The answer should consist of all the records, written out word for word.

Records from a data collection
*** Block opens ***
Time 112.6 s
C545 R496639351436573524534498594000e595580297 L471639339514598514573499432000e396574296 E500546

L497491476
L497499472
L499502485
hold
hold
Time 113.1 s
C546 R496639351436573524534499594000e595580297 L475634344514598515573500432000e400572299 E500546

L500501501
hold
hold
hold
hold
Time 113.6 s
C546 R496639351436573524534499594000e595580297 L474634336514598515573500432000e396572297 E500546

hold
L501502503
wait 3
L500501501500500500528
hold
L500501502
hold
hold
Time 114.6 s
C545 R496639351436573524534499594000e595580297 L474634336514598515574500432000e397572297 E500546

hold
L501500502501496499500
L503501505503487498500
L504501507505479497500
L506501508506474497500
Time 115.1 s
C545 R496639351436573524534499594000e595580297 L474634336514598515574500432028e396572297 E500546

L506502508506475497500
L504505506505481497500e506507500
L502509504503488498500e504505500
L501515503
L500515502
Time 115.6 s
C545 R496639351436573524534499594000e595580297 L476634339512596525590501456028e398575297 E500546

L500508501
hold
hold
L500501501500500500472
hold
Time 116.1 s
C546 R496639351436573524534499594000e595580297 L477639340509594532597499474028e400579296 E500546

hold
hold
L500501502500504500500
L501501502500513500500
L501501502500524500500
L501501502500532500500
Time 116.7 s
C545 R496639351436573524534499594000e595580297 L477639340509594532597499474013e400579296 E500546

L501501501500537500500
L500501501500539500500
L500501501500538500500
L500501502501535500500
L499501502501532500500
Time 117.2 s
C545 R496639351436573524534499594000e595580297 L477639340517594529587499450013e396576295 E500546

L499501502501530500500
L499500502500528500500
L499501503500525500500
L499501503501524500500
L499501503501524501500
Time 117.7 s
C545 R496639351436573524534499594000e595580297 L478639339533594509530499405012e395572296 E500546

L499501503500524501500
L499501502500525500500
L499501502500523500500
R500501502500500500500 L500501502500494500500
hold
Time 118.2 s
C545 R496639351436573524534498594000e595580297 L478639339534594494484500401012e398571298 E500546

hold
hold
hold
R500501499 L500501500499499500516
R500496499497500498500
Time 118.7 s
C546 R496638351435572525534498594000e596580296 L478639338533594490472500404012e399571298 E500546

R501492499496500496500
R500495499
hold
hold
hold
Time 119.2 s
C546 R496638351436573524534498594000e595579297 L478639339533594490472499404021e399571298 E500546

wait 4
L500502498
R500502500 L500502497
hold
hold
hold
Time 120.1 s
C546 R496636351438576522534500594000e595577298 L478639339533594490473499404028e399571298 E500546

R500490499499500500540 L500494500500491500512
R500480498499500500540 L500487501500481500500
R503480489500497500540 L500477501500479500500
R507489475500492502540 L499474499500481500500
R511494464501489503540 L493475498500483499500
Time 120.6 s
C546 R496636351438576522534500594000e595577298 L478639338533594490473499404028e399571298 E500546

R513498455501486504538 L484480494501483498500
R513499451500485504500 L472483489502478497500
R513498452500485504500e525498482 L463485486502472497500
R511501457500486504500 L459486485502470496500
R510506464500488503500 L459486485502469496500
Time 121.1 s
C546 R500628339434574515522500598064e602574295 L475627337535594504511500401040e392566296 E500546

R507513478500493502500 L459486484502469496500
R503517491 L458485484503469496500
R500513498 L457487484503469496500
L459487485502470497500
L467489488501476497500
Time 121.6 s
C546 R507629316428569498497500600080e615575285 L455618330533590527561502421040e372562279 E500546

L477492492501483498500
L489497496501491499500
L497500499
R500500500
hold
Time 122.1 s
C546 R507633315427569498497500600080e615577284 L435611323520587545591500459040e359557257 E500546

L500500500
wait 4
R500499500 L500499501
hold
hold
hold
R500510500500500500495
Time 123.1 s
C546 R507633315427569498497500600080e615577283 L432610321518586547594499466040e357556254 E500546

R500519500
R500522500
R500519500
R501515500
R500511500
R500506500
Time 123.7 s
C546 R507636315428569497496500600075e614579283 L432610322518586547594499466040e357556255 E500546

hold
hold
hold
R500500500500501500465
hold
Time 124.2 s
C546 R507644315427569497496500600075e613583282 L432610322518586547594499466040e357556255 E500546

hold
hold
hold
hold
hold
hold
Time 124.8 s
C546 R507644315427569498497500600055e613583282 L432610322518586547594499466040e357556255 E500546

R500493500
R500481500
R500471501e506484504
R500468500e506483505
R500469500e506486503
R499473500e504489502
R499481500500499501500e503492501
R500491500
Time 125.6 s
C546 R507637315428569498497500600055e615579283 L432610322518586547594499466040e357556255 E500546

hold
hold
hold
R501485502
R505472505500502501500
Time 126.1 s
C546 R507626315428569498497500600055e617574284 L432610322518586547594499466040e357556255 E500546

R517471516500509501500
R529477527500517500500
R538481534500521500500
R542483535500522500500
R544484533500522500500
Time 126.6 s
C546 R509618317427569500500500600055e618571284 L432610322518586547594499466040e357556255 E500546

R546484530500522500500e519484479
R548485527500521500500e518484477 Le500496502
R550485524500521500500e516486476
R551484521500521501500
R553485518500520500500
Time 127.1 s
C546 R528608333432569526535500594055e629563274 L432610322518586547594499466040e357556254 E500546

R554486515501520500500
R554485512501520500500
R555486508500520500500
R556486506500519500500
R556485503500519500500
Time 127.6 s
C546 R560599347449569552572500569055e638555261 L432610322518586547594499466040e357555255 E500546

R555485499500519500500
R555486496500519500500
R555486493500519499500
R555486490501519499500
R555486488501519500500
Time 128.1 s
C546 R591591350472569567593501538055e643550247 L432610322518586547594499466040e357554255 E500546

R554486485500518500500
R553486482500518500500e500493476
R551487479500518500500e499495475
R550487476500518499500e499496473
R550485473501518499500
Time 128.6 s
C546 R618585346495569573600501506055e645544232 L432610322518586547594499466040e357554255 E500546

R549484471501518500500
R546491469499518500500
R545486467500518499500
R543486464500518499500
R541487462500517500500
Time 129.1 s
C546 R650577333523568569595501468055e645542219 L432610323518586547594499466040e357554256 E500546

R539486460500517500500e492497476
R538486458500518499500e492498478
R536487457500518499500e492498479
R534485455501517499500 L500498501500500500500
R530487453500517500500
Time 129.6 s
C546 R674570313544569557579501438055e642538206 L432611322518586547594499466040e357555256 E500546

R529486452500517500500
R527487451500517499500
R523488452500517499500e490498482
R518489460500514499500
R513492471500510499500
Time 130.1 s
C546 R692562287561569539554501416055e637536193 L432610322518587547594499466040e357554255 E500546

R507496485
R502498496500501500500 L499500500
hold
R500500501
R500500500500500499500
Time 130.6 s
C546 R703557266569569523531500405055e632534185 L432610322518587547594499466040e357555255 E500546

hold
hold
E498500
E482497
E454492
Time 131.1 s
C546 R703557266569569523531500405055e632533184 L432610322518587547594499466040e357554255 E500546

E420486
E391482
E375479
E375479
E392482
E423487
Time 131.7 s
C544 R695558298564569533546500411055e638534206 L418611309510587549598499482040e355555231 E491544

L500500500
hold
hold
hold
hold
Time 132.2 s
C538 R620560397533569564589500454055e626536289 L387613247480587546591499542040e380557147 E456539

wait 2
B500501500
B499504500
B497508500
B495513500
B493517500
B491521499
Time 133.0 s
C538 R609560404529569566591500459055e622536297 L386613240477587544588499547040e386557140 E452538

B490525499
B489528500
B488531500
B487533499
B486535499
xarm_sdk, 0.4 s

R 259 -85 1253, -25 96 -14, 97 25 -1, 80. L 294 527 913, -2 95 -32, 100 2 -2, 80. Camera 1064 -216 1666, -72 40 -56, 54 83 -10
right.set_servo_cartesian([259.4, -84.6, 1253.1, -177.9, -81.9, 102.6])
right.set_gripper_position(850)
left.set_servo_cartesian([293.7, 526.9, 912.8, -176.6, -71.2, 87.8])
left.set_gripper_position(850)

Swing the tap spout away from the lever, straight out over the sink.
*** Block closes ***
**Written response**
Time 112.6 s
C545 R496639351436573524534498594000e595580297 L471639339514598514573499432000e396574296 E500546

L497491476
L497499472
L499502485
hold
hold
Time 113.1 s
C546 R496639351436573524534499594000e595580297 L475634344514598515573500432000e400572299 E500546

L500501501
hold
hold
hold
hold
Time 113.6 s
C546 R496639351436573524534499594000e595580297 L474634336514598515573500432000e396572297 E500546

hold
L501502503
wait 3
L500501501500500500528
hold
L500501502
hold
hold
Time 114.6 s
C545 R496639351436573524534499594000e595580297 L474634336514598515574500432000e397572297 E500546

hold
L501500502501496499500
L503501505503487498500
L504501507505479497500
L506501508506474497500
Time 115.1 s
C545 R496639351436573524534499594000e595580297 L474634336514598515574500432028e396572297 E500546

L506502508506475497500
L504505506505481497500e506507500
L502509504503488498500e504505500
L501515503
L500515502
Time 115.6 s
C545 R496639351436573524534499594000e595580297 L476634339512596525590501456028e398575297 E500546

L500508501
hold
hold
L500501501500500500472
hold
Time 116.1 s
C546 R496639351436573524534499594000e595580297 L477639340509594532597499474028e400579296 E500546

hold
hold
L500501502500504500500
L501501502500513500500
L501501502500524500500
L501501502500532500500
Time 116.7 s
C545 R496639351436573524534499594000e595580297 L477639340509594532597499474013e400579296 E500546

L501501501500537500500
L500501501500539500500
L500501501500538500500
L500501502501535500500
L499501502501532500500
Time 117.2 s
C545 R496639351436573524534499594000e595580297 L477639340517594529587499450013e396576295 E500546

L499501502501530500500
L499500502500528500500
L499501503500525500500
L499501503501524500500
L499501503501524501500
Time 117.7 s
C545 R496639351436573524534499594000e595580297 L478639339533594509530499405012e395572296 E500546

L499501503500524501500
L499501502500525500500
L499501502500523500500
R500501502500500500500 L500501502500494500500
hold
Time 118.2 s
C545 R496639351436573524534498594000e595580297 L478639339534594494484500401012e398571298 E500546

hold
hold
hold
R500501499 L500501500499499500516
R500496499497500498500
Time 118.7 s
C546 R496638351435572525534498594000e596580296 L478639338533594490472500404012e399571298 E500546

R501492499496500496500
R500495499
hold
hold
hold
Time 119.2 s
C546 R496638351436573524534498594000e595579297 L478639339533594490472499404021e399571298 E500546

wait 4
L500502498
R500502500 L500502497
hold
hold
hold
Time 120.1 s
C546 R496636351438576522534500594000e595577298 L478639339533594490473499404028e399571298 E500546

R500490499499500500540 L500494500500491500512
R500480498499500500540 L500487501500481500500
R503480489500497500540 L500477501500479500500
R507489475500492502540 L499474499500481500500
R511494464501489503540 L493475498500483499500
Time 120.6 s
C546 R496636351438576522534500594000e595577298 L478639338533594490473499404028e399571298 E500546

R513498455501486504538 L484480494501483498500
R513499451500485504500 L472483489502478497500
R513498452500485504500e525498482 L463485486502472497500
R511501457500486504500 L459486485502470496500
R510506464500488503500 L459486485502469496500
Time 121.1 s
C546 R500628339434574515522500598064e602574295 L475627337535594504511500401040e392566296 E500546

R507513478500493502500 L459486484502469496500
R503517491 L458485484503469496500
R500513498 L457487484503469496500
L459487485502470497500
L467489488501476497500
Time 121.6 s
C546 R507629316428569498497500600080e615575285 L455618330533590527561502421040e372562279 E500546

L477492492501483498500
L489497496501491499500
L497500499
R500500500
hold
Time 122.1 s
C546 R507633315427569498497500600080e615577284 L435611323520587545591500459040e359557257 E500546

L500500500
wait 4
R500499500 L500499501
hold
hold
hold
R500510500500500500495
Time 123.1 s
C546 R507633315427569498497500600080e615577283 L432610321518586547594499466040e357556254 E500546

R500519500
R500522500
R500519500
R501515500
R500511500
R500506500
Time 123.7 s
C546 R507636315428569497496500600075e614579283 L432610322518586547594499466040e357556255 E500546

hold
hold
hold
R500500500500501500465
hold
Time 124.2 s
C546 R507644315427569497496500600075e613583282 L432610322518586547594499466040e357556255 E500546

hold
hold
hold
hold
hold
hold
Time 124.8 s
C546 R507644315427569498497500600055e613583282 L432610322518586547594499466040e357556255 E500546

R500493500
R500481500
R500471501e506484504
R500468500e506483505
R500469500e506486503
R499473500e504489502
R499481500500499501500e503492501
R500491500
Time 125.6 s
C546 R507637315428569498497500600055e615579283 L432610322518586547594499466040e357556255 E500546

hold
hold
hold
R501485502
R505472505500502501500
Time 126.1 s
C546 R507626315428569498497500600055e617574284 L432610322518586547594499466040e357556255 E500546

R517471516500509501500
R529477527500517500500
R538481534500521500500
R542483535500522500500
R544484533500522500500
Time 126.6 s
C546 R509618317427569500500500600055e618571284 L432610322518586547594499466040e357556255 E500546

R546484530500522500500e519484479
R548485527500521500500e518484477 Le500496502
R550485524500521500500e516486476
R551484521500521501500
R553485518500520500500
Time 127.1 s
C546 R528608333432569526535500594055e629563274 L432610322518586547594499466040e357556254 E500546

R554486515501520500500
R554485512501520500500
R555486508500520500500
R556486506500519500500
R556485503500519500500
Time 127.6 s
C546 R560599347449569552572500569055e638555261 L432610322518586547594499466040e357555255 E500546

R555485499500519500500
R555486496500519500500
R555486493500519499500
R555486490501519499500
R555486488501519500500
Time 128.1 s
C546 R591591350472569567593501538055e643550247 L432610322518586547594499466040e357554255 E500546

R554486485500518500500
R553486482500518500500e500493476
R551487479500518500500e499495475
R550487476500518499500e499496473
R550485473501518499500
Time 128.6 s
C546 R618585346495569573600501506055e645544232 L432610322518586547594499466040e357554255 E500546

R549484471501518500500
R546491469499518500500
R545486467500518499500
R543486464500518499500
R541487462500517500500
Time 129.1 s
C546 R650577333523568569595501468055e645542219 L432610323518586547594499466040e357554256 E500546

R539486460500517500500e492497476
R538486458500518499500e492498478
R536487457500518499500e492498479
R534485455501517499500 L500498501500500500500
R530487453500517500500
Time 129.6 s
C546 R674570313544569557579501438055e642538206 L432611322518586547594499466040e357555256 E500546

R529486452500517500500
R527487451500517499500
R523488452500517499500e490498482
R518489460500514499500
R513492471500510499500
Time 130.1 s
C546 R692562287561569539554501416055e637536193 L432610322518587547594499466040e357554255 E500546

R507496485
R502498496500501500500 L499500500
hold
R500500501
R500500500500500499500
Time 130.6 s
C546 R703557266569569523531500405055e632534185 L432610322518587547594499466040e357555255 E500546

hold
hold
E498500
E482497
E454492
Time 131.1 s
C546 R703557266569569523531500405055e632533184 L432610322518587547594499466040e357554255 E500546

E420486
E391482
E375479
E375479
E392482
E423487
Time 131.7 s
C544 R695558298564569533546500411055e638534206 L418611309510587549598499482040e355555231 E491544

L500500500
hold
hold
hold
hold
Time 132.2 s
C538 R620560397533569564589500454055e626536289 L387613247480587546591499542040e380557147 E456539

wait 2
B500501500
B499504500
B497508500
B495513500
B493517500
B491521499
Time 133.0 s
C538 R609560404529569566591500459055e622536297 L386613240477587544588499547040e386557140 E452538

B490525499
B489528500
B488531500
B487533499
B486535499
xarm_sdk, 0.4 s

R 259 -85 1253, -25 96 -14, 97 25 -1, 80. L 294 527 913, -2 95 -32, 100 2 -2, 80. Camera 1064 -216 1666, -72 40 -56, 54 83 -10
right.set_servo_cartesian([259.4, -84.6, 1253.1, -177.9, -81.9, 102.6])
right.set_gripper_position(850)
left.set_servo_cartesian([293.7, 526.9, 912.8, -176.6, -71.2, 87.8])
left.set_gripper_position(850)

Swing the tap spout away from the lever, straight out over the sink.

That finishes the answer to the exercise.